I had seen it before, but the power of the image still stopped me.
The fact that one of my people appreciated my struggle enough to post it warmed my heart.
The first time I read those words and saw the image I was floored by the tenderness of the sheep. I sat in my office and cried. I prayed that God would send people like that into my life.
As I looked at it more, my feelings skewed a bit. I felt somehow vindicated by the picture because I have fought some pretty brutal spiritual battles.
I still have scars.
I saw this photo and thought of all the people who didn’t comfort my wife and me during those dark times.
I was struck that even a simple animal like a sheep knows to comfort the dog that defended it!
I remembered how difficult those seasons of ministry were and how bitter I became.

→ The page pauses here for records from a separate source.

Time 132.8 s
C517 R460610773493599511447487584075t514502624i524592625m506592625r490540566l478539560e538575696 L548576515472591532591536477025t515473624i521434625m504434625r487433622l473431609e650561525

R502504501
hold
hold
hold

I wanted to share this picture on my personal Facebook page so that all the former church members who had abandoned us after our battles would feel convicted.

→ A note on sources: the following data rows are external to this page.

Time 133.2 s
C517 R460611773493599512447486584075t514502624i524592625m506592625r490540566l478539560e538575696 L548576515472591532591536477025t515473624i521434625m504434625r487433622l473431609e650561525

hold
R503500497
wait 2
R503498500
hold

I didn’t post it, of course.
I don’t want to be bitter or angry or disappointed in the people that we’ve been called to serve.
So I pushed those feelings to the side and tried to forget about the image.
But I woke up in the middle of the night with a realization about this photo.
I think pastors should learn some lessons from this sheepdog so they can get comfort from the church.
1. The sheep saw the battle
When the predator came to attack the sheep, a lot of sheep saw it.
They saw the predator approach the flock with the intent of picking off one of the sheep on the edge.
They heard the dog bark and growl to scare the threat away.
They saw the predator continue to advance.
The sheep saw the dog fight the predator until it won.
So often when church leaders are fighting spiritual battles, they keep it to themselves.
Sometimes they’ll tell a few close friends if they have any, but rarely do they shout from the pulpit that they are under attack. (Honestly, that cry would be issued often.)
Instead, they bear the burden themselves or with the help of their families.
They get a little support from leaders in the know but don’t draw the attention of the entire flock. The result is that most people in the church have no idea what is going on behind the scenes. They don’t know that their pastor needs comfort, nor the ways that pastors can get comfort from the church.
They see their pastor with dark circles under his eyes from lack of sleep or hear a less than stellar sermon because he didn’t have as much time that week to work on sermon preparation. They notice these obvious things, but they don’t know the cause.
They don’t know of the battle.
They don’t know to comfort.
2. The sheep see the wounds
The dog’s wounds are obvious.
There’s red blood all over his white coat.
Even if the sheep missed the fight, the wounds are clear. The stain and the scars will be obvious.
He will carry the smell for days.
What wounds are pastors carrying?
Are they obvious?
Have we made it impossible for our congregations to see them?
There are a lot of reasons why we do it, but pastors tend to hide their wounds.
Some may hide them because they don’t want their congregation to see them as weak.
Some hide them because they don’t want to give credit to their adversary.
Some hide them because they don’t want to shame the person who hurt them, especially if there has been repentance.
Whatever the reason, our inability or refusal to show our wounds prevents our sheep from giving us comfort.
3. The sheep know how to comfort
Earlier, I mentioned that I remembered all the people who had abandoned us during battles.
It felt like they saw that Christian life could be messy and dangerous and they ran to a cleaner pastor with less obvious wounds.
I failed to mention all the people who stood beside us the whole time.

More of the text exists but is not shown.